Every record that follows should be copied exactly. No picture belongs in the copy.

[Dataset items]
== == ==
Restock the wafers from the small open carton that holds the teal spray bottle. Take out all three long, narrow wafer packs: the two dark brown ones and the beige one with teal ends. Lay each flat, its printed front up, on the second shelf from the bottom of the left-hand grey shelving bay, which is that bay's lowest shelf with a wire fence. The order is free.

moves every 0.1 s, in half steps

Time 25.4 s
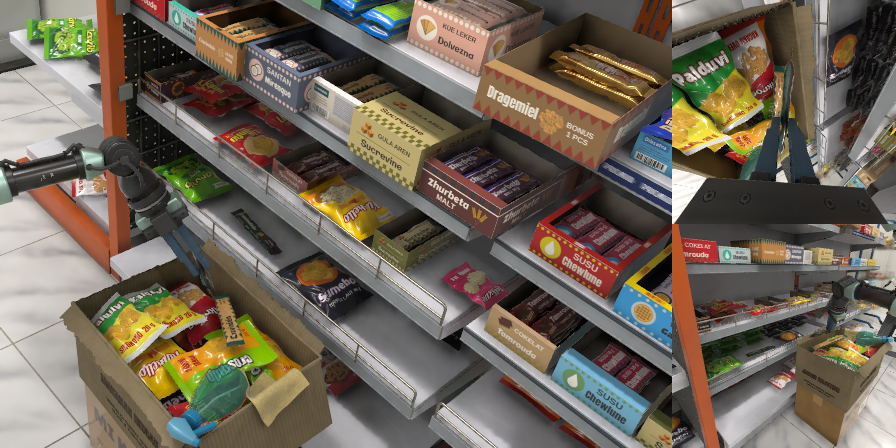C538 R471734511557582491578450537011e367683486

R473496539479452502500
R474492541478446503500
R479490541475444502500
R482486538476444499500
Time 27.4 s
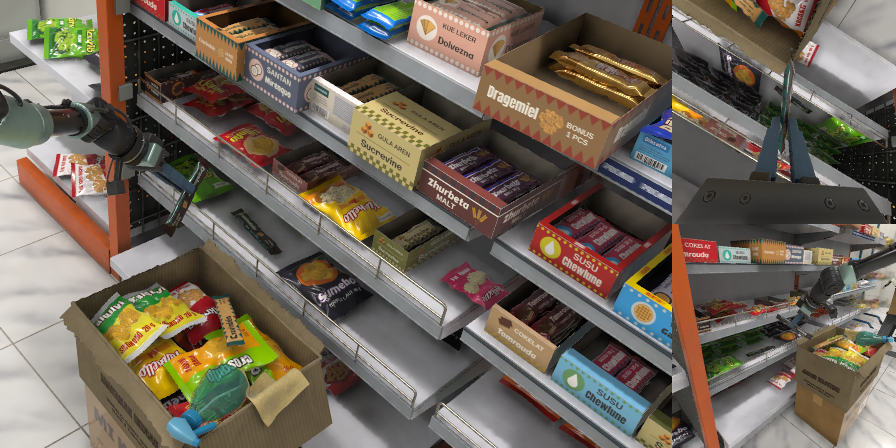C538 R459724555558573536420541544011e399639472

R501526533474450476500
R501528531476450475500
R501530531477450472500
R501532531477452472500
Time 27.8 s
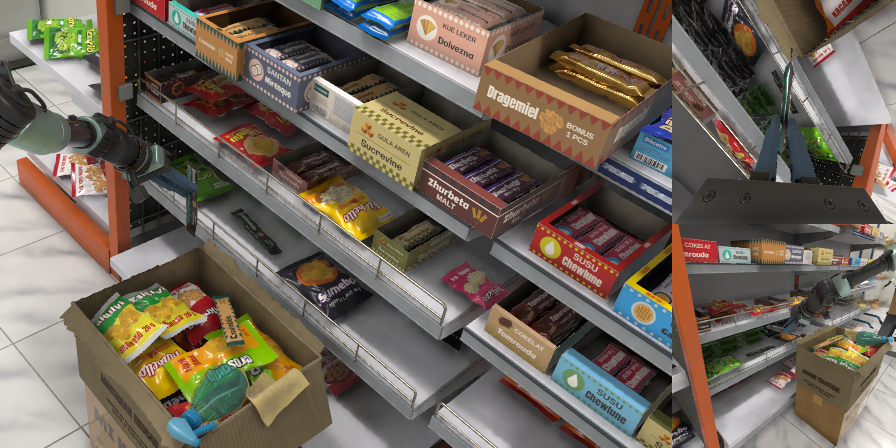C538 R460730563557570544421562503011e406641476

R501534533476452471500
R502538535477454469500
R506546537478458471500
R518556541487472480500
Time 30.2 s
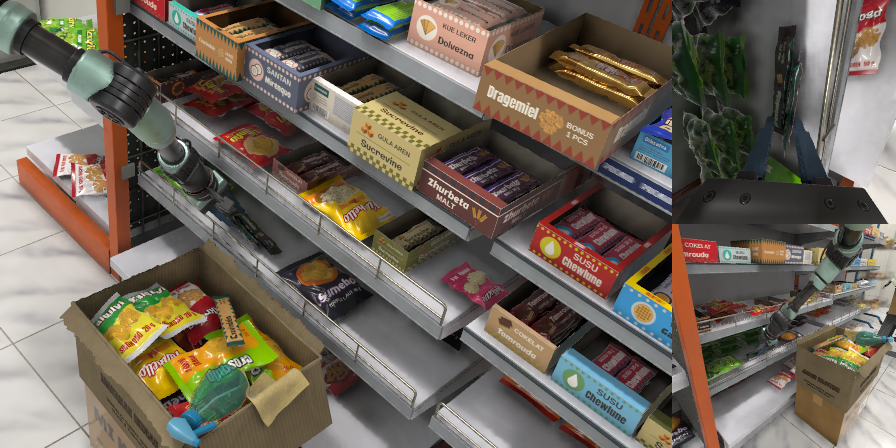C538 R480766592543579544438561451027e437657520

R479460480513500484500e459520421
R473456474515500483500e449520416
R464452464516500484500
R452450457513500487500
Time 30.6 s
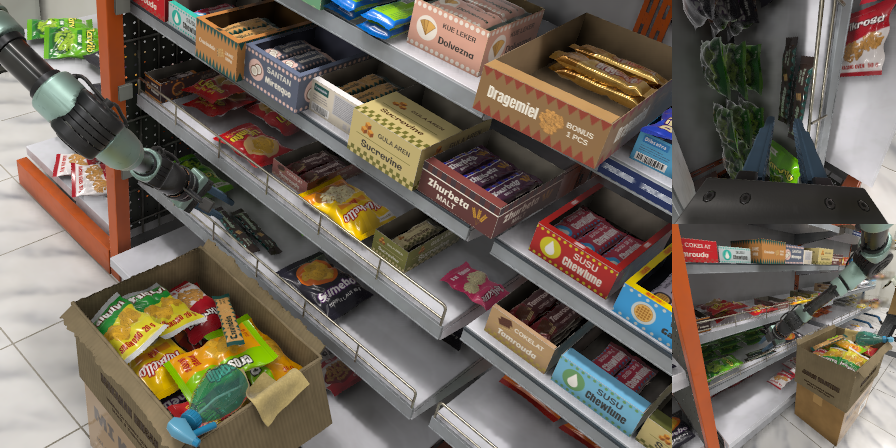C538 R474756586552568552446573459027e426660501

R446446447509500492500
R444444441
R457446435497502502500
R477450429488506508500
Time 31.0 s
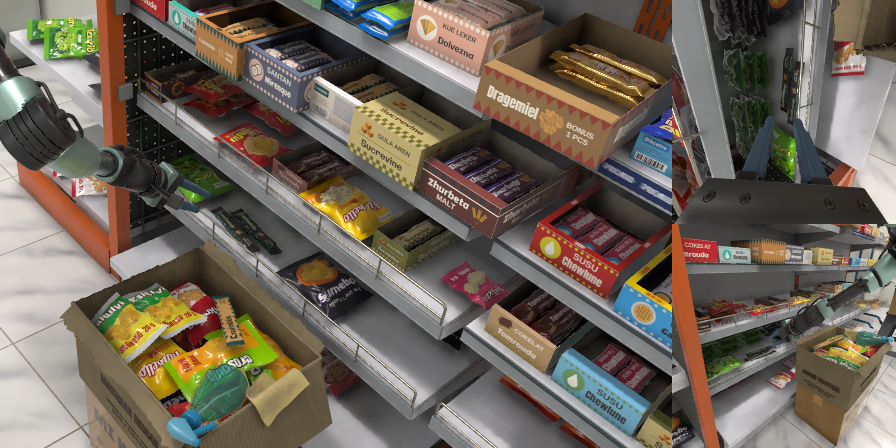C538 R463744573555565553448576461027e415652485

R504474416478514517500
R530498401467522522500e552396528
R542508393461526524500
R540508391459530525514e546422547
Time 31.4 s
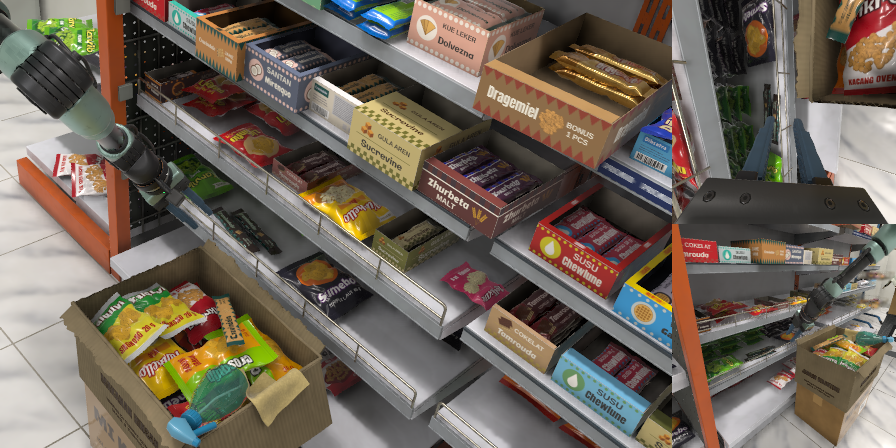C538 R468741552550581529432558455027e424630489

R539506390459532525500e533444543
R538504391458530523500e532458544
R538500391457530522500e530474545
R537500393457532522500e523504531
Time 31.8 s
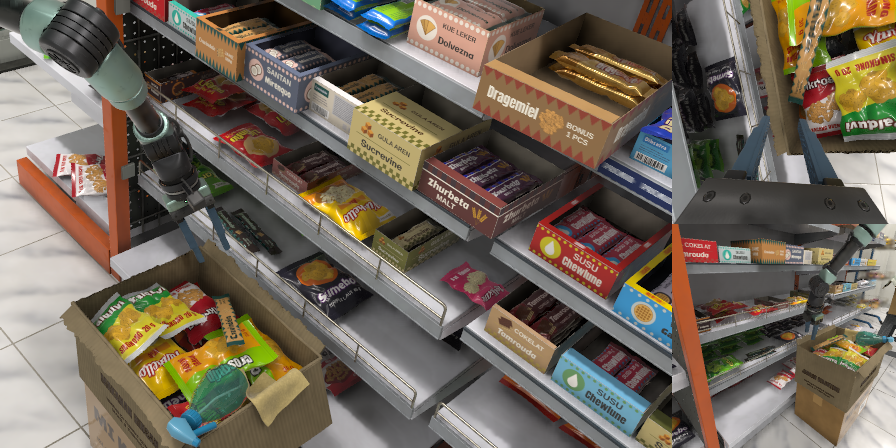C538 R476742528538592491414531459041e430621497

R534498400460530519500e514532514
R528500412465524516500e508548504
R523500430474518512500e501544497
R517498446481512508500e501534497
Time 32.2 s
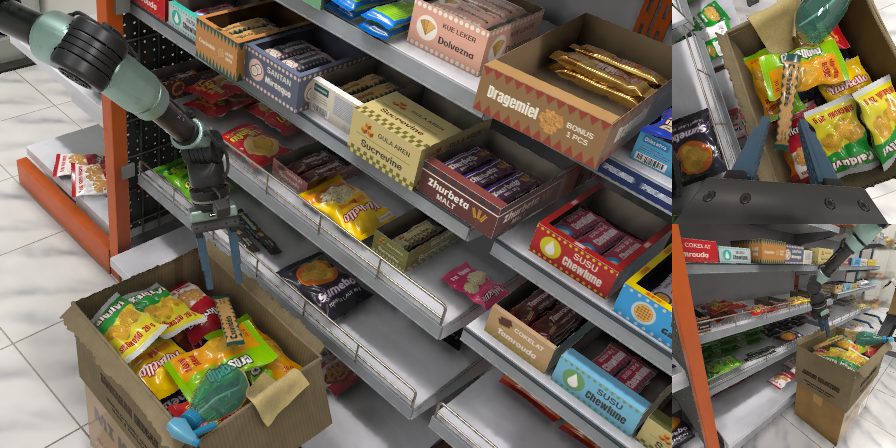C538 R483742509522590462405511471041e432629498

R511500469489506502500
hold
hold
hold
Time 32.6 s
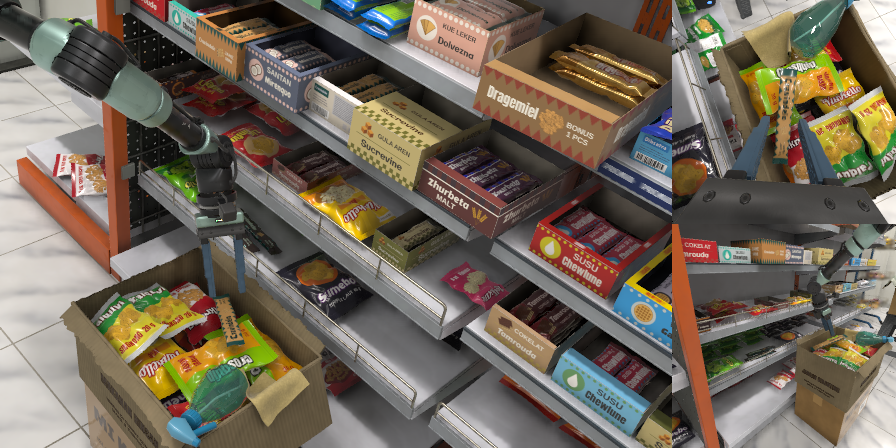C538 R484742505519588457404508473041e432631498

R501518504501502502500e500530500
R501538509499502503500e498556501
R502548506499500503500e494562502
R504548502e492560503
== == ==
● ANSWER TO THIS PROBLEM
Restock the wafers from the small open carton that holds the teal spray bottle. Take out all three long, narrow wafer packs: the two dark brown ones and the beige one with teal ends. Lay each flat, its printed front up, on the second shelf from the bottom of the left-hand grey shelving bay, which is that bay's lowest shelf with a wire fence. The order is free.

moves every 0.1 s, in half steps

Time 25.4 s
C538 R471734511557582491578450537011e367683486

R473496539479452502500
R474492541478446503500
R479490541475444502500
R482486538476444499500
Time 27.4 s
C538 R459724555558573536420541544011e399639472

R501526533474450476500
R501528531476450475500
R501530531477450472500
R501532531477452472500
Time 27.8 s
C538 R460730563557570544421562503011e406641476

R501534533476452471500
R502538535477454469500
R506546537478458471500
R518556541487472480500
Time 30.2 s
C538 R480766592543579544438561451027e437657520

R479460480513500484500e459520421
R473456474515500483500e449520416
R464452464516500484500
R452450457513500487500
Time 30.6 s
C538 R474756586552568552446573459027e426660501

R446446447509500492500
R444444441
R457446435497502502500
R477450429488506508500
Time 31.0 s
C538 R463744573555565553448576461027e415652485

R504474416478514517500
R530498401467522522500e552396528
R542508393461526524500
R540508391459530525514e546422547
Time 31.4 s
C538 R468741552550581529432558455027e424630489

R539506390459532525500e533444543
R538504391458530523500e532458544
R538500391457530522500e530474545
R537500393457532522500e523504531
Time 31.8 s
C538 R476742528538592491414531459041e430621497

R534498400460530519500e514532514
R528500412465524516500e508548504
R523500430474518512500e501544497
R517498446481512508500e501534497
Time 32.2 s
C538 R483742509522590462405511471041e432629498

R511500469489506502500
hold
hold
hold
Time 32.6 s
C538 R484742505519588457404508473041e432631498

R501518504501502502500e500530500
R501538509499502503500e498556501
R502548506499500503500e494562502
R504548502e492560503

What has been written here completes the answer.